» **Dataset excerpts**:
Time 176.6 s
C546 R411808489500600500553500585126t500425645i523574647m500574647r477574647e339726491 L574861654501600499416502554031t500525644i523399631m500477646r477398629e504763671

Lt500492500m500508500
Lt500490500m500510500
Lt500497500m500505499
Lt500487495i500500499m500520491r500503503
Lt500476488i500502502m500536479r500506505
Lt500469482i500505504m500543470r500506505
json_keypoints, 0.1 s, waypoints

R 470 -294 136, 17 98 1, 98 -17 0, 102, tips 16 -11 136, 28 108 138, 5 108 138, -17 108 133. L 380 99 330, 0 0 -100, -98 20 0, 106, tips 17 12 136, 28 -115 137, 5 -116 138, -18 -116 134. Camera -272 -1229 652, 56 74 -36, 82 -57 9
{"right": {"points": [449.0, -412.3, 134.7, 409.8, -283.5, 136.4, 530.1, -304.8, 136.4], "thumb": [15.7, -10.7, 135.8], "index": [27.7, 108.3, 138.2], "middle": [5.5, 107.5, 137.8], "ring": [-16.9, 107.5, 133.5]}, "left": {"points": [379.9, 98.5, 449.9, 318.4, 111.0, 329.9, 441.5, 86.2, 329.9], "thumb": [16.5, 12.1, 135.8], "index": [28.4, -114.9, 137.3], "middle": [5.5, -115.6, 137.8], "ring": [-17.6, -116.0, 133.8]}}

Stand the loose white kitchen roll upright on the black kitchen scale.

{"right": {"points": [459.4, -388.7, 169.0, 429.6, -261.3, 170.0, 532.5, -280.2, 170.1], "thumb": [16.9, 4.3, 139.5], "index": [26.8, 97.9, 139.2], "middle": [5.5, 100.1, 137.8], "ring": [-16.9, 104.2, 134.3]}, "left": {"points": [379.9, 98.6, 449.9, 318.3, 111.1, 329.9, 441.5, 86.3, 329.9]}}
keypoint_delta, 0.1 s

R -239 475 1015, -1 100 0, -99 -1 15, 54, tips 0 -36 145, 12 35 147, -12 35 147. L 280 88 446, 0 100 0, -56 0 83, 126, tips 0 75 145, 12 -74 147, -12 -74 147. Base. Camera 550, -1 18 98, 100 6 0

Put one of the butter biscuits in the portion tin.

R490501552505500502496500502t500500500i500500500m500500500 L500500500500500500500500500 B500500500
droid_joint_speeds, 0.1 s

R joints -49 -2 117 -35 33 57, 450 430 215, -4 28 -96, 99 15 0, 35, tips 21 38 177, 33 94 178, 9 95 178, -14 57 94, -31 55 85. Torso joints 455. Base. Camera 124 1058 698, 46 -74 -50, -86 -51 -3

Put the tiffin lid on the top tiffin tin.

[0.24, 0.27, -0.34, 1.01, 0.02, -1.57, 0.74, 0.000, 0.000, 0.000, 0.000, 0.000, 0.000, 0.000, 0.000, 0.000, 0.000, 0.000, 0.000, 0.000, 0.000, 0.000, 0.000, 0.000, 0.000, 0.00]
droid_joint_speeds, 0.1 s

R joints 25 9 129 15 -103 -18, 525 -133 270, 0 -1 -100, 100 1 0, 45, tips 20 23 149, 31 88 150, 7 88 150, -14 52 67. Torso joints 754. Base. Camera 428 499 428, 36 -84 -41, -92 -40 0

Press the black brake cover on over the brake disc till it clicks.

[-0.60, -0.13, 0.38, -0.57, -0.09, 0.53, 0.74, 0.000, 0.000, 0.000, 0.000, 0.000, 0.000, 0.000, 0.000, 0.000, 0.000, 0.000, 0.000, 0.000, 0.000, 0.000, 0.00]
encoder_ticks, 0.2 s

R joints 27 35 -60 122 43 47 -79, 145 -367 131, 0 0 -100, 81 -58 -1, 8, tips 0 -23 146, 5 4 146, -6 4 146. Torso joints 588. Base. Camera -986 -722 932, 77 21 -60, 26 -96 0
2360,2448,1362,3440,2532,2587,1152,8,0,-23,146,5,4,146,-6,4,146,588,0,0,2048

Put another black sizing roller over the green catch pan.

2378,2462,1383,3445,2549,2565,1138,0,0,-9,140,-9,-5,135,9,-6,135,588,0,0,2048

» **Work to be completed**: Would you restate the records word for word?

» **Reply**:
Time 176.6 s
C546 R411808489500600500553500585126t500425645i523574647m500574647r477574647e339726491 L574861654501600499416502554031t500525644i523399631m500477646r477398629e504763671

Lt500492500m500508500
Lt500490500m500510500
Lt500497500m500505499
Lt500487495i500500499m500520491r500503503
Lt500476488i500502502m500536479r500506505
Lt500469482i500505504m500543470r500506505
json_keypoints, 0.1 s, waypoints

R 470 -294 136, 17 98 1, 98 -17 0, 102, tips 16 -11 136, 28 108 138, 5 108 138, -17 108 133. L 380 99 330, 0 0 -100, -98 20 0, 106, tips 17 12 136, 28 -115 137, 5 -116 138, -18 -116 134. Camera -272 -1229 652, 56 74 -36, 82 -57 9
{"right": {"points": [449.0, -412.3, 134.7, 409.8, -283.5, 136.4, 530.1, -304.8, 136.4], "thumb": [15.7, -10.7, 135.8], "index": [27.7, 108.3, 138.2], "middle": [5.5, 107.5, 137.8], "ring": [-16.9, 107.5, 133.5]}, "left": {"points": [379.9, 98.5, 449.9, 318.4, 111.0, 329.9, 441.5, 86.2, 329.9], "thumb": [16.5, 12.1, 135.8], "index": [28.4, -114.9, 137.3], "middle": [5.5, -115.6, 137.8], "ring": [-17.6, -116.0, 133.8]}}

Stand the loose white kitchen roll upright on the black kitchen scale.

{"right": {"points": [459.4, -388.7, 169.0, 429.6, -261.3, 170.0, 532.5, -280.2, 170.1], "thumb": [16.9, 4.3, 139.5], "index": [26.8, 97.9, 139.2], "middle": [5.5, 100.1, 137.8], "ring": [-16.9, 104.2, 134.3]}, "left": {"points": [379.9, 98.6, 449.9, 318.3, 111.1, 329.9, 441.5, 86.3, 329.9]}}
keypoint_delta, 0.1 s

R -239 475 1015, -1 100 0, -99 -1 15, 54, tips 0 -36 145, 12 35 147, -12 35 147. L 280 88 446, 0 100 0, -56 0 83, 126, tips 0 75 145, 12 -74 147, -12 -74 147. Base. Camera 550, -1 18 98, 100 6 0

Put one of the butter biscuits in the portion tin.

R490501552505500502496500502t500500500i500500500m500500500 L500500500500500500500500500 B500500500
droid_joint_speeds, 0.1 s

R joints -49 -2 117 -35 33 57, 450 430 215, -4 28 -96, 99 15 0, 35, tips 21 38 177, 33 94 178, 9 95 178, -14 57 94, -31 55 85. Torso joints 455. Base. Camera 124 1058 698, 46 -74 -50, -86 -51 -3

Put the tiffin lid on the top tiffin tin.

[0.24, 0.27, -0.34, 1.01, 0.02, -1.57, 0.74, 0.000, 0.000, 0.000, 0.000, 0.000, 0.000, 0.000, 0.000, 0.000, 0.000, 0.000, 0.000, 0.000, 0.000, 0.000, 0.000, 0.000, 0.000, 0.00]
droid_joint_speeds, 0.1 s

R joints 25 9 129 15 -103 -18, 525 -133 270, 0 -1 -100, 100 1 0, 45, tips 20 23 149, 31 88 150, 7 88 150, -14 52 67. Torso joints 754. Base. Camera 428 499 428, 36 -84 -41, -92 -40 0

Press the black brake cover on over the brake disc till it clicks.

[-0.60, -0.13, 0.38, -0.57, -0.09, 0.53, 0.74, 0.000, 0.000, 0.000, 0.000, 0.000, 0.000, 0.000, 0.000, 0.000, 0.000, 0.000, 0.000, 0.000, 0.000, 0.000, 0.00]
encoder_ticks, 0.2 s

R joints 27 35 -60 122 43 47 -79, 145 -367 131, 0 0 -100, 81 -58 -1, 8, tips 0 -23 146, 5 4 146, -6 4 146. Torso joints 588. Base. Camera -986 -722 932, 77 21 -60, 26 -96 0
2360,2448,1362,3440,2532,2587,1152,8,0,-23,146,5,4,146,-6,4,146,588,0,0,2048

Put another black sizing roller over the green catch pan.

2378,2462,1383,3445,2549,2565,1138,0,0,-9,140,-9,-5,135,9,-6,135,588,0,0,2048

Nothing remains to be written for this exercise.